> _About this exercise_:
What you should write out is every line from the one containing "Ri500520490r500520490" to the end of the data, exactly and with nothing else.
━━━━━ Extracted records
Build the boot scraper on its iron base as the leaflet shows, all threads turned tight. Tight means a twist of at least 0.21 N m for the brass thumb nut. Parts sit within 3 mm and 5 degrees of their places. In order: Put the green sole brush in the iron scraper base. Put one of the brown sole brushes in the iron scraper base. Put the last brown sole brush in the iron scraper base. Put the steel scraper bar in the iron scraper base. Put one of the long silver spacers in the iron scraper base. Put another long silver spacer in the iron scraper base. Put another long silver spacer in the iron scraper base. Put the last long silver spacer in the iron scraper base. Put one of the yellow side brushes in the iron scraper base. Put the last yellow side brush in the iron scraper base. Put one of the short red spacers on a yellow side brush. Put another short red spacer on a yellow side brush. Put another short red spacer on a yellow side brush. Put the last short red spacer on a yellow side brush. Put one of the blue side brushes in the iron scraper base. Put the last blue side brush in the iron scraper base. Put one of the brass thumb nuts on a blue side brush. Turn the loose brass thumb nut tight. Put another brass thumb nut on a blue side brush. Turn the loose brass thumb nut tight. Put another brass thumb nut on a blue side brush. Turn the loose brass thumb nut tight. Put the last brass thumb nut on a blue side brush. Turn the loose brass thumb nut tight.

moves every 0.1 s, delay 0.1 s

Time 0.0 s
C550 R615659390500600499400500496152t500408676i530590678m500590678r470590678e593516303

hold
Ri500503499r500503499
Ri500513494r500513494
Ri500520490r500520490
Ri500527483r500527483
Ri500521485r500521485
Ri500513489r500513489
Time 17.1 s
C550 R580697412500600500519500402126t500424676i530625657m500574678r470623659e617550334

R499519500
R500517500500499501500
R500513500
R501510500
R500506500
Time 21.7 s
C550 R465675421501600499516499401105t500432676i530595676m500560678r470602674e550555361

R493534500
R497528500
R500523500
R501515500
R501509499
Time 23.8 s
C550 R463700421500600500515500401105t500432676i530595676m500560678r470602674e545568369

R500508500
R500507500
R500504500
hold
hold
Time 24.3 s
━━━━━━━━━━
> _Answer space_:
Ri500520490r500520490
Ri500527483r500527483
Ri500521485r500521485
Ri500513489r500513489
Time 17.1 s
C550 R580697412500600500519500402126t500424676i530625657m500574678r470623659e617550334

R499519500
R500517500500499501500
R500513500
R501510500
R500506500
Time 21.7 s
C550 R465675421501600499516499401105t500432676i530595676m500560678r470602674e550555361

R493534500
R497528500
R500523500
R501515500
R501509499
Time 23.8 s
C550 R463700421500600500515500401105t500432676i530595676m500560678r470602674e545568369

R500508500
R500507500
R500504500
hold
hold
Time 24.3 s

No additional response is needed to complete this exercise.